Badan-badan tersebut mengatakan peretasan kampanye Trump dan upaya pelanggaran kampanye Biden-Harris merupakan bagian dari upaya untuk merusak kepercayaan pemilih terhadap pemilu dan memicu perselisihan.

Tim kampanye Trump mengungkapkan pada 10 Agustus bahwa mereka telah diretas dan mengatakan bahwa aktor Iran telah mencuri dan mendistribusikan dokumen internal yang sensitif. Setidaknya tiga media berita — Politico, The New York Times, dan The Washington Post — telah membocorkan materi rahasia dari dalam tim kampanye Trump. Sejauh ini, masing-masing menolak untuk mengungkapkan rincian apa pun tentang apa yang mereka terima.

Politico melaporkan bahwa mereka mulai menerima email pada tanggal 22 Juli dari sebuah akun anonim. Sumbernya — sebuah akun email AOL yang diidentifikasi hanya sebagai “Robert” — menyampaikan apa yang tampak seperti berkas penelitian yang tampaknya telah dilakukan tim kampanye terhadap calon wakil presiden dari Partai Republik, Senator Ohio JD Vance. Dokumen tersebut bertanggal 23 Februari, hampir lima bulan sebelum Trump memilih Vance sebagai calon wakil presidennya.

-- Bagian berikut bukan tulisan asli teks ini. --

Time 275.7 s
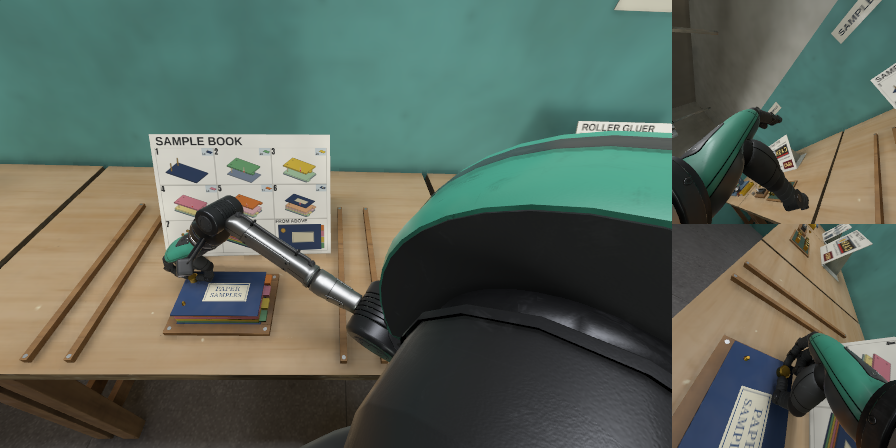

Pejabat intelijen mengatakan Iran menentang terpilihnya kembali Trump, karena ia dianggap lebih mungkin meningkatkan ketegangan antara Washington dan Teheran. Pemerintahan Trump mengakhiri kesepakatan nuklir dengan Iran, memberlakukan kembali sanksi, dan memerintahkan pembunuhan Jenderal Iran Qassem Soleimani, tindakan yang mendorong para pemimpin Iran bersumpah untuk membalas dendam.

Para eksekutif teknologi mengatakan waktu ‘paling berbahaya’ menjelang pemilu

Intrusi Iran pada kampanye Trump disebut sebagai salah satu serangan siber dan kampanye disinformasi yang diidentifikasi oleh perusahaan teknologi dan pejabat keamanan nasional dalam sidang komite intelijen Senat pada hari Rabu, dengan upaya dari Rusia dan China juga disebutkan. Para eksekutif dari Meta, Google, dan Microsoft memberi pengarahan kepada anggota parlemen tentang rencana mereka untuk mengamankan pemilu, dan serangan yang telah mereka lihat sejauh ini.

“Saya pikir waktu yang paling berbahaya akan terjadi 48 jam sebelum pemilihan,” kata presiden Microsoft Brad Smith kepada anggota parlemen selama sidang, yang berfokus pada upaya perusahaan teknologi Amerika untuk melindungi pemilihan dari disinformasi dan serangan siber asing.

Seorang pria tua bercukur bersih mengenakan jas dan dasi memberi isyarat dengan tangannya sambil duduk di meja dengan plakat kertas bertuliskan 'Tuan Smith' di depannya.
Presiden Microsoft Brad Smith memberikan kesaksian dalam sidang intelijen Senat pada hari Rabu untuk mengkaji ancaman asing terhadap pemilu tahun 2024, dengan fokus pada peran dan tanggung jawab penyedia teknologi AS, di Capitol Hill, di Washington, DC (Rod Lamkey Jr./The Associated Press)

Senator Demokrat Mark Warner dari Virginia, yang memimpin panel tersebut, setuju dengan Smith tetapi mengatakan bahwa 48 jam setelah pemungutan suara ditutup pada tanggal 5 November bisa menjadi “sama pentingnya jika tidak lebih penting,” terutama jika pemilihannya ketat.

X dari Elon Musk diundang untuk bersaksi tetapi menolak, kata beberapa senator.

TikTok tidak diundang untuk berpartisipasi, menurut juru bicara perusahaan.